Saturday, September 24, 2016

Bullets

There are a number of taverns near me within walking distance.  Not a real short walk, but places a person with a decent set of wheels can amble to without it being an ordeal.  The closest is a restaurant with a Cheers like bar attached.  Not a bad restaurant, but not much of a place to go to to watch a game with like minded fans.

There are three other establishments within 3/4 of a mile which have their distinctiveness. One is for folks who barely can remember 9/11.  Another for persons who probably know who the Beatles are.  And a third that is part of a very expensive restaurant. There used to be a fourth, Bullets.

I have parked myself at many an establishment to watch sporting events.  Some places are not written up in GQ and I don't really mind the dives.  There is a sports bar about three miles from me that I attended once and decided it was too depressing even with football games and fans populating the joints. But I will try most any place once to watch a game

However, I never walked into Bullets.  Bullets was a bar that sat right next to a Dunkin Doughnuts. What struck me about Bullets is that when I went in at 8 am to Dunkin Doughnuts to get a cup of coffee and a bagel, there were guys stumbling out of Bullets who looked like they had already knocked back several pints.   Bullets, go figure, went out of business a few months ago.

Who I wondered frequented that place? I found out about two weeks ago.

Beyond the Cheers-like restaurant in a different direction, there is a joint which is really nothing more than a living room.  It has a person's name on the door.  I once, curious, went in there and it was as spartan as any place I've ever been to.  Very small.  Really my living room is as big.  There is a long table top that serves as a bar. No beer on tap. Just bottles.  No credit cards accepted.  There's a dance floor with a karaoke mike that gets some traffic and two old tv sets that always have a sporting event on them.  I kind of like the spot.  It is often crowded--which doesn't take much--and people seem to be enjoying themselves despite the fact that it really is nothing more than an empty space with some tables you might find on the street on garbage day that former owners are tossing.

The other night I stopped into the room.  I was having a cold one watching the Red Sox when a fellow started chatting me up. He seemed like a reasonable guy to me and I will bet the only person in that joint who regularly knocks back Johnny Walker Black.  He knew many of the people in the crowd.  At one point he shook his head and told me, sadly, that someone he had just said "hi" to was one of the crew that had come over to this place after Bullets closed up.

Well, that killed me.  You could walk past a number of decent places on the way from where Bullets was to this nothing place.  What did the regulars at Bullets do? Did they convene and say what is a bar that is equal to the dumpiness of Bullets? And did someone say they knew just the place.

Coincidentally completely, I had read a review of a book called, Later, At the Bar, that highly recommended the read. So, I took it out of the library and read through the short novel--which is really just a series of loosely connected short stories.  Later, At the Bar is about the regulars at a bar called Lucy's which is in a fictitious town in upstate New York.  From various hints I think the fictitious town is based on areas near the Finger Lakes region, a rural part of central, western New York.

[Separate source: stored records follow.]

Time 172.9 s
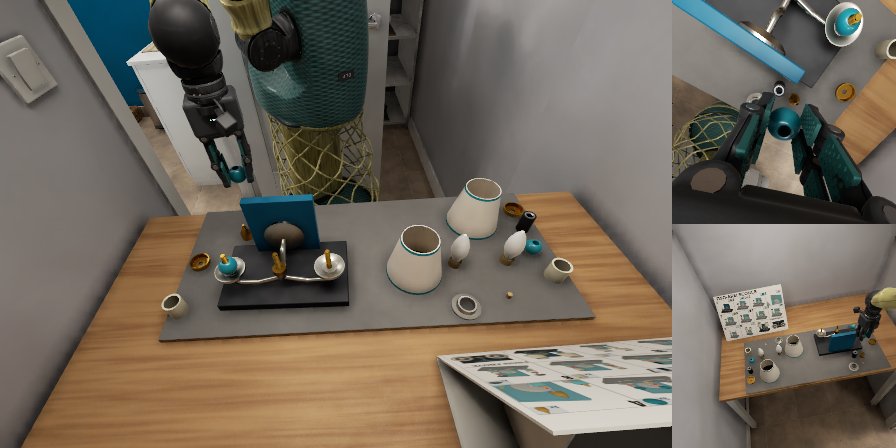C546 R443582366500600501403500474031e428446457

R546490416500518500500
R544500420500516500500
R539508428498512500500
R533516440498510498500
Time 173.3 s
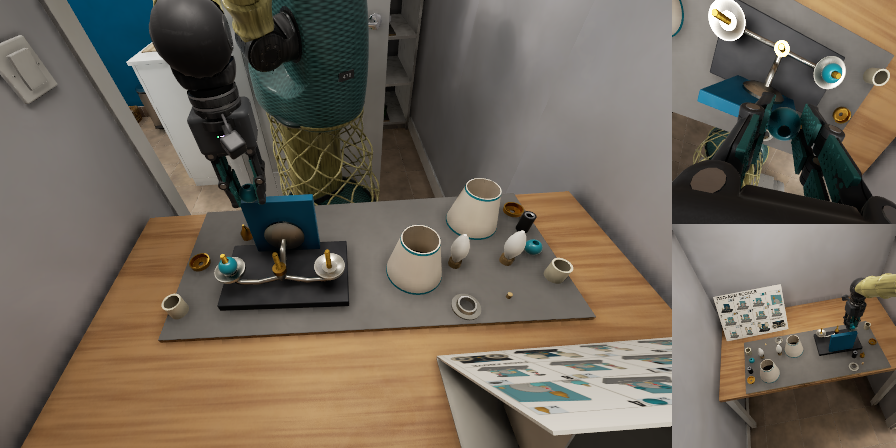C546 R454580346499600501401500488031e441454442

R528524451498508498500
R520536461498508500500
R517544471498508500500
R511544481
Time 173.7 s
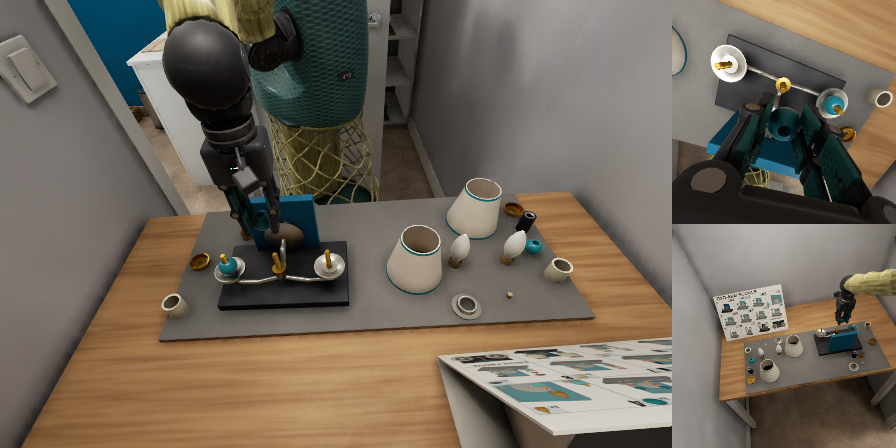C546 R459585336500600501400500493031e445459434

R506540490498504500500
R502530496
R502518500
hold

I did not think Later At the Bar was that special. Moreover I didn't recognize a soul there as someone I rubbed shoulders with at any of the sports bars where I have frequented. Of course, Lucy's is not a sports bar, but still I found nothing attractive about the characters.  I read the book after my encounter in the living room now populated by the erstwhile denizens of Bullets, so I thought about the characters in the book as those who might have been inhabitants of Bullets.  But I don't think they were.

Most of the characters in Later At the Bar went to the bar to get drunk. And maybe to hook up with another drunkard.  They often did hook up and I found myself contemplating the nature of engagement that could take place even among interested and enthusiastic parties who have had close to two six packs before messing around.   There did not seem to be anyone in the novel who (a) I'd like to befriend (b) had a full set of teeth and/or (c) was a real person.  

The living room establishment has more character and bona fide characters, but that the clientele selected it after the demise of Bullets, leaves me shaking my head about the draw of certain types of watering holes.